Solunum rehabilitasyonu ile yaşam kalitesini yükseltmek mümkün
Eskişehir Fizyomer Fizik Tedavi ve Rehabilitasyon Tıp Merkezi Fizik Tedavi ve Rehabilitasyon Uzmanı Dr. Berrin Akpınar, Solunum rehabilitasyonu hakkında bilgilendirdi.
Solunum rehabilitasyonu programı ile kronik (süreğen) akciğer hastalarına uygulanan standart ilaç tedavisinin etkinliğini artırmanın yanında, fonksiyonel düzeyi ve günlük yaşam aktivitelerindeki bağımsızlığı geliştirmenin amaçlandığını ifade eden Akpınar, “Solunum rehabilitasyonu, başta kronik obstrüktif akciğer hastalığı (KOAH) olmak üzere astım, bronşektazi, interstisyel akciğer hastalıkları ve göğüs deformitelerinden kaynaklanan solunum problemlerinde de uygulanmaktadır.” şeklinde konuştu.

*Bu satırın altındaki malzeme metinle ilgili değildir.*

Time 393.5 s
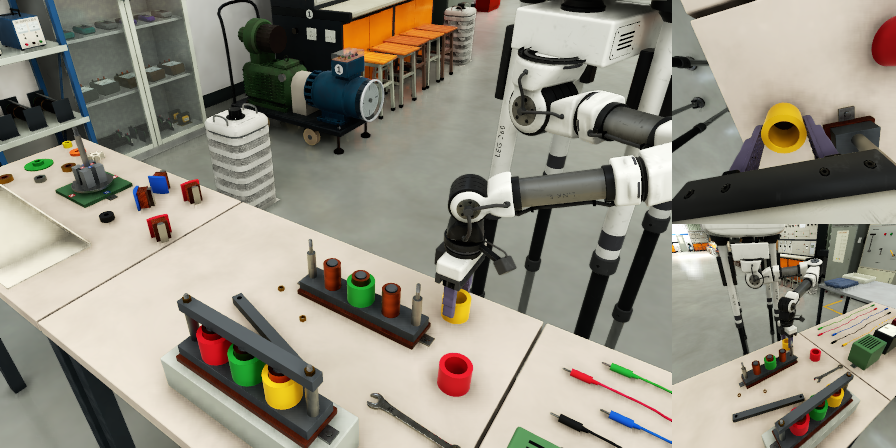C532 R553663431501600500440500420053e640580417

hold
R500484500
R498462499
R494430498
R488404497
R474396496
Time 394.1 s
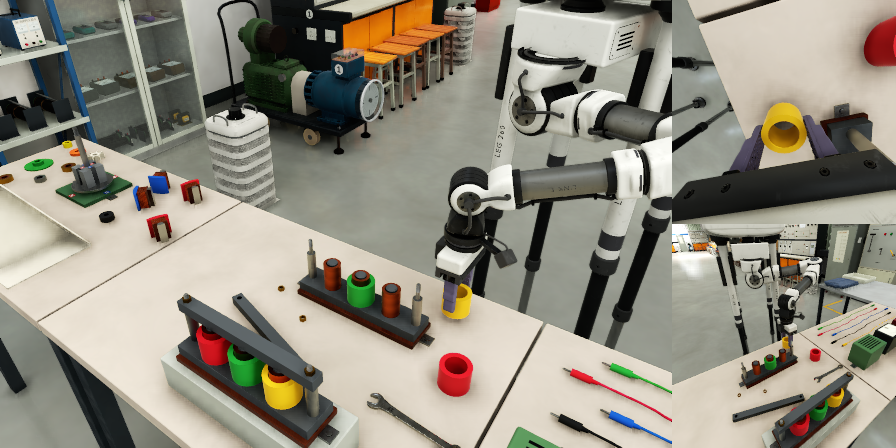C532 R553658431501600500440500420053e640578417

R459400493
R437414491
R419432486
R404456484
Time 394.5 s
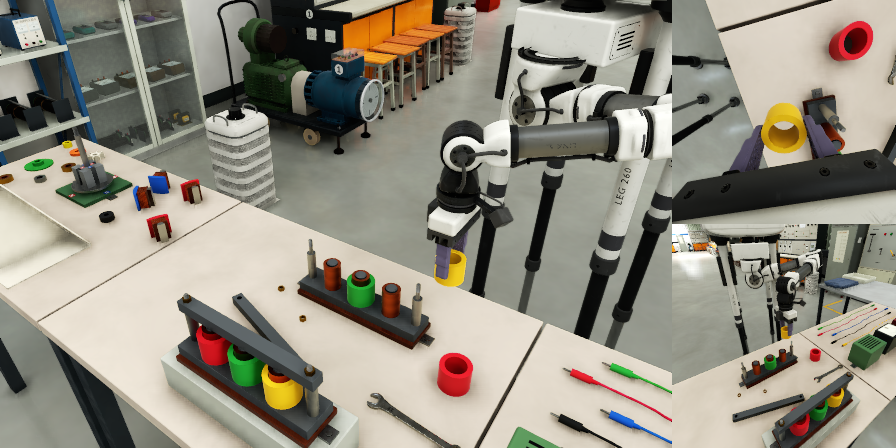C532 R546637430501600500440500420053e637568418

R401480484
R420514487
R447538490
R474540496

SOLUNUM REHABİLİTASYONUNUN AMACI
Solunum rehabilitasyonunun amacının, hastalığa bağlı gelişen nefes darlığı ve fonksiyonel yetersizliği ortadan kaldırmak, egzersiz kapasitesini artırmak, hastalığın oluşturduğu kötü etkileri ortadan kaldırmak amacıyla psikososyal destek sağlamak, günlük aktiviteleri yeniden kazandırmak olduğunu aktaran Dr. Akpınar, “Rehabilitasyon programlarının sonunda astım ve KOAH’lı hastalarda semptomlar azalır, egzersiz toleransı artar, yürüme ve benzeri fiziksel etkinliklerde artış olur, günlük yaşam etkinliklerini başarma yeteneği artar, anksiyete ve depresyon azalır, kendine güven duygusu artar ve yaşam kalitesi ile ilgili nesnel ölçütlerde artma meydana gelir.” dedi.
ASTIM VE KOAH’LI HASTALAR İÇİN…
Astım gibi kronik akciğer hastalarında nefes darlığı ve günlük yaşamdaki hareketsizliğin; kemik ve kas yoğunluğunun, kalp ve akciğer fonksiyonlarının, hareket yeteneğinin giderek azalmasına neden olduğuna dikkat çeken Dr. Berrin Akpınar, bu nedenlerle egzersiz yapılmasının çok önemli olduğunu belirtti. Hastalar için uygun egzersiz programını hastanın doktoru ve fizyoterapistinin birlikte belirleyeceğini dile getiren Dr. Akpınar şunları söyledi: “Egzersiz stratejileri: dayanıklılık için büyük kas gruplarına yönelik ‘aerobik’ ve daha küçük kas gruplarını güçlendirmeye yönelik ‘kuvvetlendirme’ egzersizlerinden oluşmaktadır. Yürüme ve bisiklete binme temel aerobik egzersizlerdir. Dayanıklılık egzersizleri (bisiklet, yürüme bandı ya da normal zeminde yapılan yürüyüş) kalp-dolaşım ve solunum sistemini etkileyerek daha az nefes darlığı ve bacak yorgunluğu ile daha fazla egzersiz yapılmasını, daha uzun mesafelerde yürünmesini sağlar.” Balgam çıkarmanın, astım ve benzeri kronik akciğer hastalıklarının özelliklerinden biri olduğunu sözlerine ekleyen Dr. Akpınar, “Bu, günlük olarak ya da bir enfeksiyon sonrasında artabilir. Bu balgamdan kurtulma yani akciğerleri temizleme yöntemleri, tekrarlayan enfeksiyonlardan korur, günlük aktiviteler ve egzersizler sırasında daha rahat hissedilmesi ve daha rahat nefes alınmasını sağlar, öksürme ihtiyacını azaltır.” diye konuştu.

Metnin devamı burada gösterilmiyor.